Machine Learning for Business Using Amazon SageMaker and Jupyter
Contents
The following are my learnings from the book .
Context
I had purchased a course on SageMaker from Udemy on Aug. 29, 2019. I knew that I had to work on SageMaker at some point in time because the SVM demo that I had created on Tick data was not scaling well. It took enormous time to run. I was ambitious to think that I would be able to understand SageMaker without understanding the nuts and bolts of AWS. It took me 4 months before I realized that I had a cursory knowledge of AWS components and it was in my best interests to go through it in details. Since I was anyway going through it in detail, I took up the challenge of attempting Solutions Architect certificate. So, for close to 2 weeks, I went through AWS immersion, took at least 10 tests, before attempting the AWS exam and clearing it. With that in the past, my desire to understand SageMaker made me pick this book. As usual, I went through a high level course on AWS SageMaker and understood that I was completely clueless in certain areas such as
- Docker
- Kubernetes
- SageMaker basic workings
- How to deploy an algo to serve predictions
I knew I had to pick an introductory book on SageMaker and then I stumbled on to this book. I am glad that I picked up this book on
and within a week worked through all the examples. After typing in each of the examples in the book, I have developed some basic understanding of SageMaker. I will always remember this book that provided me the initial start in to SageMaker journeyHow machine learning applies to your business
This chapter gives a high level overview of Machine Learning. The most important takeaways for someone who is new to SageMaker are:
- All algorithms are hosted on containers in separate regions. Each region has a separate URI for accessing the algo
- One has to have a good understanding of basic theory of containerization to appreciate the engineering magic that’s happening in the background
- One has to understand the various hyper parameter knobs available via SageMaker for various algos
- With Machine learning, it is possible to bridge the gap between end to end systems and best of breed systems. With ML, you can enhance the capabilities of end to end solutions.
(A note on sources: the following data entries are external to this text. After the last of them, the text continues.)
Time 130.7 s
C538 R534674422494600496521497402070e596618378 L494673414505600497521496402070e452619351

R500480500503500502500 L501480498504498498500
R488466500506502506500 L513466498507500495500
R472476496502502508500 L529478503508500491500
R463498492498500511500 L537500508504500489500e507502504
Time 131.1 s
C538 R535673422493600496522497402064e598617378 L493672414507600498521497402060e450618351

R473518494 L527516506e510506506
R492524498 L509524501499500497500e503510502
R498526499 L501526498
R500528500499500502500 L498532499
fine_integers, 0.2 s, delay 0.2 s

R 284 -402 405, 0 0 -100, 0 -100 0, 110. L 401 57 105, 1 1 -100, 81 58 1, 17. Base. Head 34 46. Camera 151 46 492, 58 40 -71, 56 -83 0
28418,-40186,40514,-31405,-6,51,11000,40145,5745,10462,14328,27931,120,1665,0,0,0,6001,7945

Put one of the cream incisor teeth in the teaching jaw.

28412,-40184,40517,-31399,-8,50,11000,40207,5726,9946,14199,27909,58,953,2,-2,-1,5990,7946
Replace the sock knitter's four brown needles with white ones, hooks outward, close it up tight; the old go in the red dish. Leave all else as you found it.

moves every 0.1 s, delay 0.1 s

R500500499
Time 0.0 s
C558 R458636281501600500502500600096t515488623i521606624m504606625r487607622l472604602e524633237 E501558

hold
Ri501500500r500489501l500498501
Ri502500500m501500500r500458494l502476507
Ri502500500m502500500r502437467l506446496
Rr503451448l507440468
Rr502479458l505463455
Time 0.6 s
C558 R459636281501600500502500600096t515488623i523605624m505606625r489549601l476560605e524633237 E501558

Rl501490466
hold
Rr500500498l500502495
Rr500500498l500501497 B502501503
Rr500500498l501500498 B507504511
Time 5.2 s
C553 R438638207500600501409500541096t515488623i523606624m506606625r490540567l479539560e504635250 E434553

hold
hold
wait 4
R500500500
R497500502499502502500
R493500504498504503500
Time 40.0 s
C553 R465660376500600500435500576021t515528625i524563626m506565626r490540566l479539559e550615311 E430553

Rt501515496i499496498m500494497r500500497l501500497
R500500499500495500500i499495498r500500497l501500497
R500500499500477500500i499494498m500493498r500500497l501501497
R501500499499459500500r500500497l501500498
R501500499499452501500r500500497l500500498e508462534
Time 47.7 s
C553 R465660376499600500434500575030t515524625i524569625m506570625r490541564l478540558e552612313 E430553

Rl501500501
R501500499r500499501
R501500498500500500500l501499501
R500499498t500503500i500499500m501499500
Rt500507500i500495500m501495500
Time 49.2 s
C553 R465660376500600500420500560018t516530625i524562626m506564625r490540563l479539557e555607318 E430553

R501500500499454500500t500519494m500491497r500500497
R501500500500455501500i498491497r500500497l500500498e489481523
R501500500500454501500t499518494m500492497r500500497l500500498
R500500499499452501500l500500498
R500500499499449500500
Should you send a purchase order to a technical approver?
This chapter deals with the application of the XGBoost algorithm on a dataset with categorical features. The labaled dataset comprises a binary outcome, i.e. whether the request has to be sent through a technical approval or not, and a bunch of categorical features. There is a basic data munging operation that is done, to convert the categorical features in to numerical features. Subsequently training, validation and test data are stored on s3 buckets. The stage is set for model tuning and deployment. This is done in the following way
- Create a SageMaker session
- Create a container object that points to the relevant XGBoost image
- Instantiate an estimator object by passing container, role, instances, SageMaker session and other relevant details
- Set the hyperparameters of the session
- Train the estimator
- Deploy the estimator at an endpoint
- Make predictions using the endpoint
Came to know about s3fs
library that makes it easy to manage data on S3. S3Fs is a Pythonic file interface to S3. It builds on top of botocore.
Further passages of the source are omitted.